If you are NOT starting the application from a konsole the messages will be logged somewhere else, or they could have been discarded by the program that started your application.

If your application is started by clicking on an icon your best bet is to check the following log files. Beware; they contain logs for a lot of applications, not just the application you are debugging!

Case 1: Graphical login (i.e. kdm, gdm, xdm, etc.)

The debug messages get redirected into the file ~/.xsession-errors or ~/.X.err in your home directory (that is with a leading dot '.' also watch the Capital).

Case 2: You are using startx:

Use the following command to restart your session:

startx 2>&1 | tee startx.log

so that all the debug messages of applications started at KDE's startup (and any application launched from the panel etc.) go to the file "startx.log"

Links

The debug messages are usually printed in C++ with the kDebug or kWarning statement. Example:

kDebug(1210) << "arbitrary message";
kWarning(1210) << "this rather should not happen";

The number 1210 (so called debug area) in this case represents kicker. You can omit the number.

See also: kDebug/kWarning API documentation and kdebug.areas for list of debug areas numbers. Note that you can use add_definition(-DKDE_DEFAULT_DEBUG_AREA=<number>) in CMakeLists.txt to specify default debug area.

Qt 5 / KDE Frameworks 5

kDebug() and friends have been deprecated in KDE Frameworks 5, and you should use Qt's built-in debugging instead. We recommend that you use QLoggingCategory, particularly for libraries and plugins. Note that this is only available in Qt 5.2 and later.

In particular, for a library or plugin called "Foo", you should have a common header that contains the following declaration

#include <QLoggingCategory>
Q_DECLARE_LOGGING_CATEGORY(LOG_FOO)

and exactly one source file containing

Q_LOGGING_CATEGORY(LOG_FOO, "foo")

You should treat the string as something like reverse DNS; it cannot contain spaces, and dots indicate a heirarchy. For example, a Plasma dataengine called "Foo" might use the category "plasma.engine.foo".

Logging lines then look like

qCDebug(LOG_FOO) << "Log something:" << stuff();
qCWarning(LOG_FOO) << "Something bad happened that users (end-users, or application developers using this library) should be aware of";
qCCritical(LOG_FOO) << "Something happened so bad we had to terminate the application";

With Qt 5.2, the qCDebug line will not produce any output; this is because logging categories are disabled by default. You need to include the line

QLoggingCategory::setFilterRules(QStringLiteral("foo.debug = true"));

somewhere in the application code, generally in the main() function. Of course, you would typically disable this call in release versions. Qt 5.3 will hopefully include a way to change this configuration externally, without recompiling.

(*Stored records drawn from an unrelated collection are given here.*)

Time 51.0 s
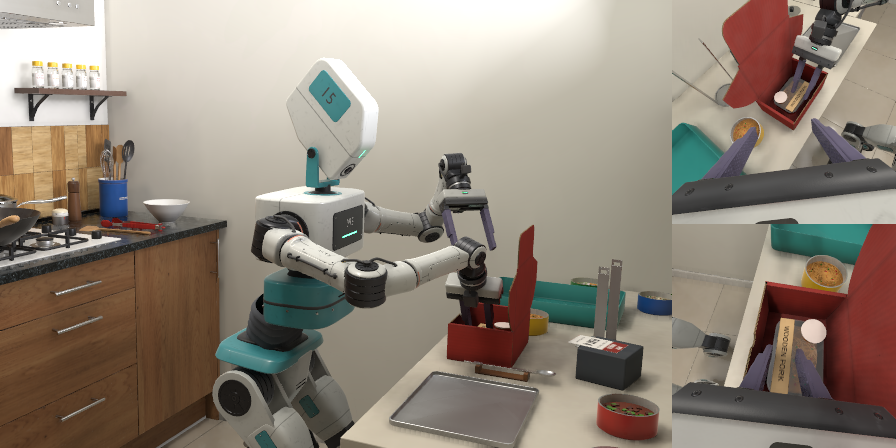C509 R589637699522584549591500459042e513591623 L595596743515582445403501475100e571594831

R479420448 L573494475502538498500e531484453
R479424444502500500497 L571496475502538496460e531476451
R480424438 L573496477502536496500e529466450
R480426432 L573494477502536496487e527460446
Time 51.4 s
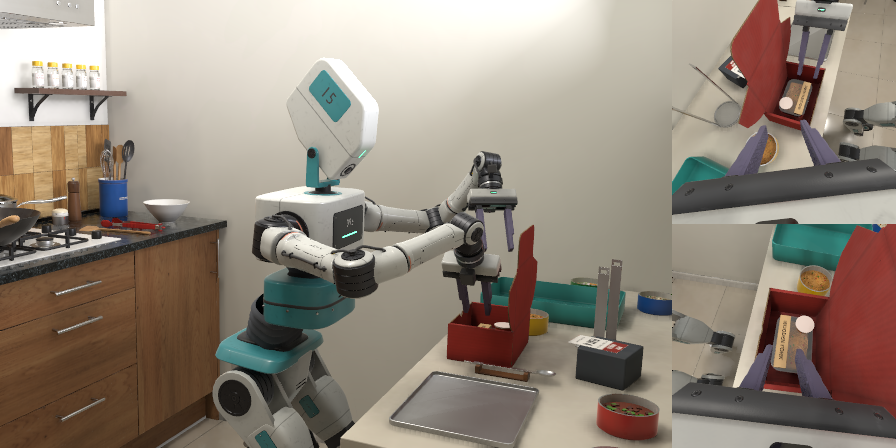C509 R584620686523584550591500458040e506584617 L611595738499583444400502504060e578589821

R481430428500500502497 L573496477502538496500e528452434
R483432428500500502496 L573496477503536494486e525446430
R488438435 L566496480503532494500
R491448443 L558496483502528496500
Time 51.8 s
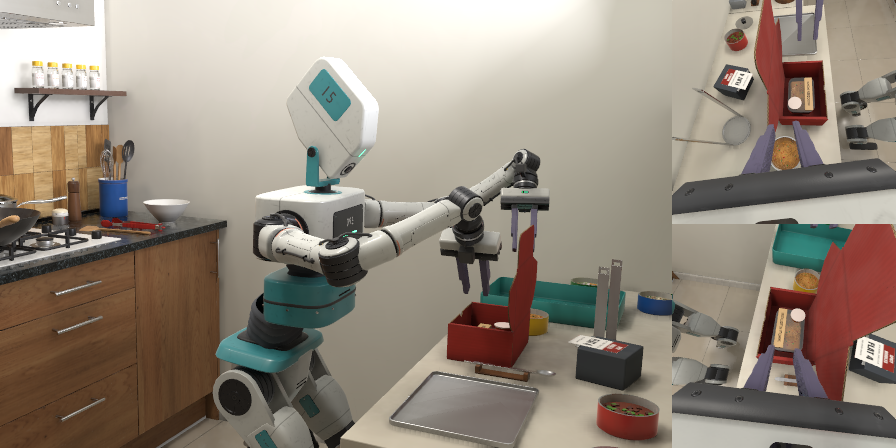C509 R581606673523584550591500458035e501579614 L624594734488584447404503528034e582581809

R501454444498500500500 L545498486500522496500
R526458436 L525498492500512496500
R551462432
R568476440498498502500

If you run your application from within a terminal application, like Konsole, you will see the logging output in that terminal window. Otherwise, it will usually appear in ~/.xsession-errors.

Improving Logging Output

Qt provides a way of controlling the output of the logging methods via an environment variable. You can tell it to include the application name and PID, as well as the debugging category, and color-code the text. For example, running the following lines in your shell will produce something that looks quite like kDebug's colored output:

c=`echo -e "\033"`
export QT_MESSAGE_PATTERN="%{appname}(%{pid})/(%{category}) $c\[31m%{if-debug}$c\[34m%{endif}%{function}$c\[0m: %{message}"
unset c

Managing Lots of Output

If you have lots of debugging statements, they may appear too fast and leave the terminal window before you can read them. There are three main ways to deal with this:

  1. Disable some logging categories to limit the amount of output generated
  2. Increase the amount of scrollback in the terminal so that output is not lost; in Konsole, you can go to Settings > Edit Current Profile... and click on the Scrollback tab to change this. Konsole also has a useful search feature: just press Ctrl+Shift+F or click Find... on the Edit menu.
  3. Save the output to a file; tee is useful for this. For example, you can run
    application 2>&1 | tee debug.log
    to save the output to the file debug.log while still viewing it in the terminal.